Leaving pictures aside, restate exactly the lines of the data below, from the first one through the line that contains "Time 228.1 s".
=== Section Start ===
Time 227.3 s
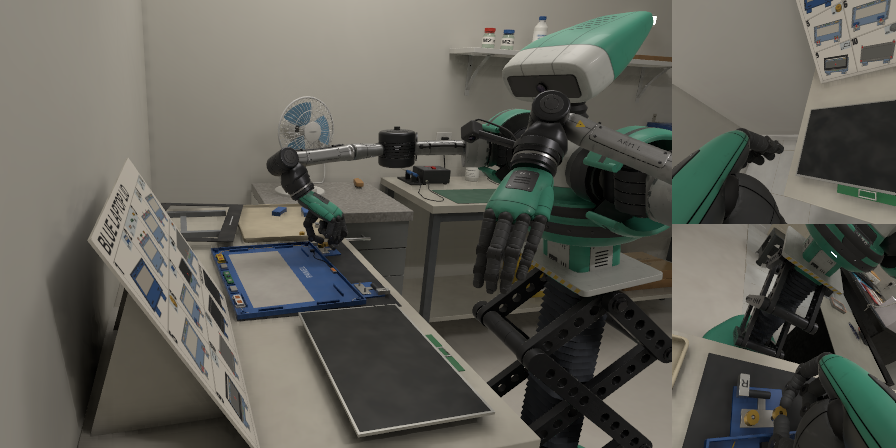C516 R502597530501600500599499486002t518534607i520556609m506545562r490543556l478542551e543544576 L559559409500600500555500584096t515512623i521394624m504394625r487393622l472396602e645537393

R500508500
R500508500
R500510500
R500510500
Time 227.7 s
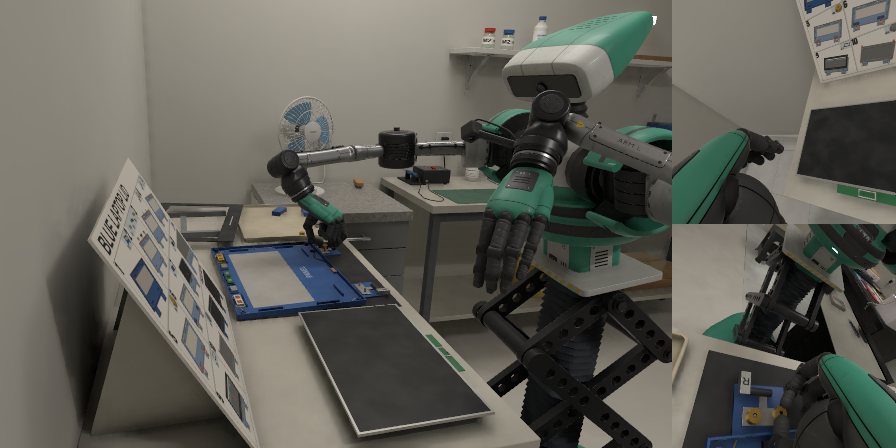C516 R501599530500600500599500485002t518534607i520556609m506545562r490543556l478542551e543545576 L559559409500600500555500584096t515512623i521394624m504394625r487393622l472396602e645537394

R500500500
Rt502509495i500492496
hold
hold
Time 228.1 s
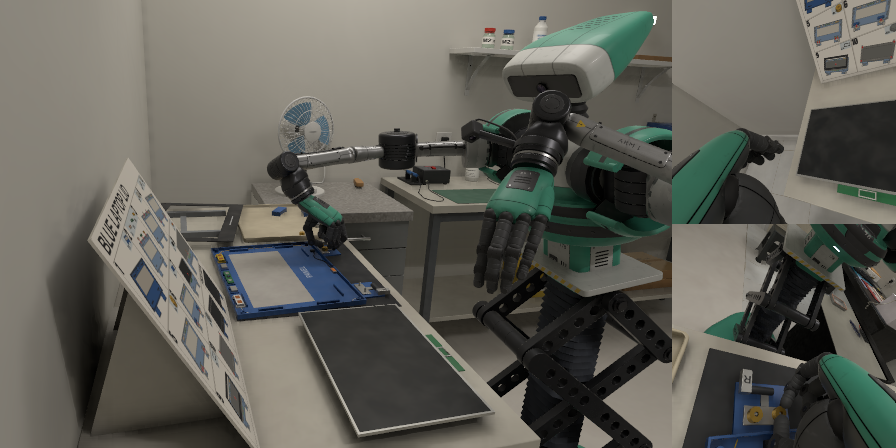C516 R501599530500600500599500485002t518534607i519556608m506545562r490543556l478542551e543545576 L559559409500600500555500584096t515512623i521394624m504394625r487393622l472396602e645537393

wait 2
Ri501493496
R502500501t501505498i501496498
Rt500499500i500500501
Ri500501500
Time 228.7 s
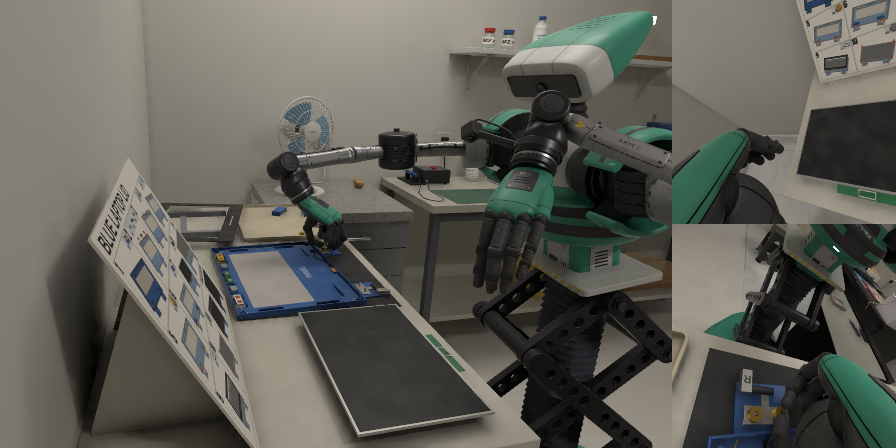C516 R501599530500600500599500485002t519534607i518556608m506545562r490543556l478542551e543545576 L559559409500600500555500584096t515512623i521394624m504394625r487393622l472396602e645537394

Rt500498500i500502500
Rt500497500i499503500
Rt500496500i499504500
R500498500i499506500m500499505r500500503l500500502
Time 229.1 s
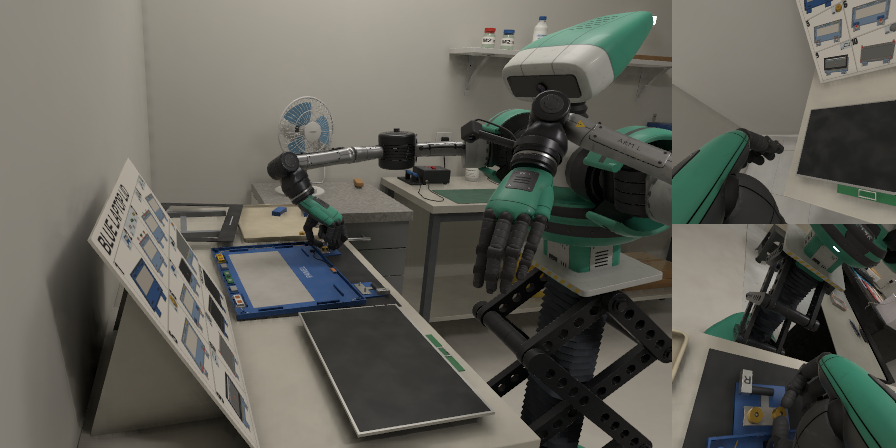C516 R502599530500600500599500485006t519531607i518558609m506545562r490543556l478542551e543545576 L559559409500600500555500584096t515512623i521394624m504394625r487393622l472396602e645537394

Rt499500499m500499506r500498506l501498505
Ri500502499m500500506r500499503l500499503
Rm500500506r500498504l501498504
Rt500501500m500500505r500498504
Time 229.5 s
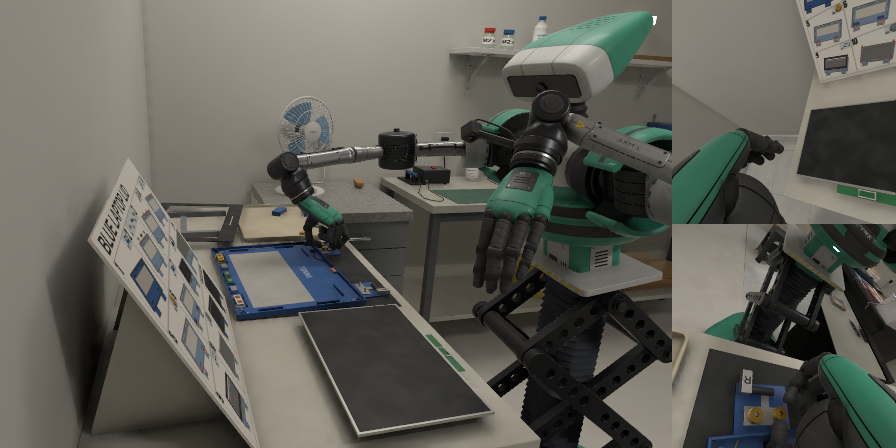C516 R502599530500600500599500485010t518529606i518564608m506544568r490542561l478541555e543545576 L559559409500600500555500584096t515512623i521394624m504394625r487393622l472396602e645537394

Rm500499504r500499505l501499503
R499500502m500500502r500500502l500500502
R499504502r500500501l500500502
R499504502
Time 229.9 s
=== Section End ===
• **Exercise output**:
Time 227.3 s
C516 R502597530501600500599499486002t518534607i520556609m506545562r490543556l478542551e543544576 L559559409500600500555500584096t515512623i521394624m504394625r487393622l472396602e645537393

R500508500
R500508500
R500510500
R500510500
Time 227.7 s
C516 R501599530500600500599500485002t518534607i520556609m506545562r490543556l478542551e543545576 L559559409500600500555500584096t515512623i521394624m504394625r487393622l472396602e645537394

R500500500
Rt502509495i500492496
hold
hold
Time 228.1 s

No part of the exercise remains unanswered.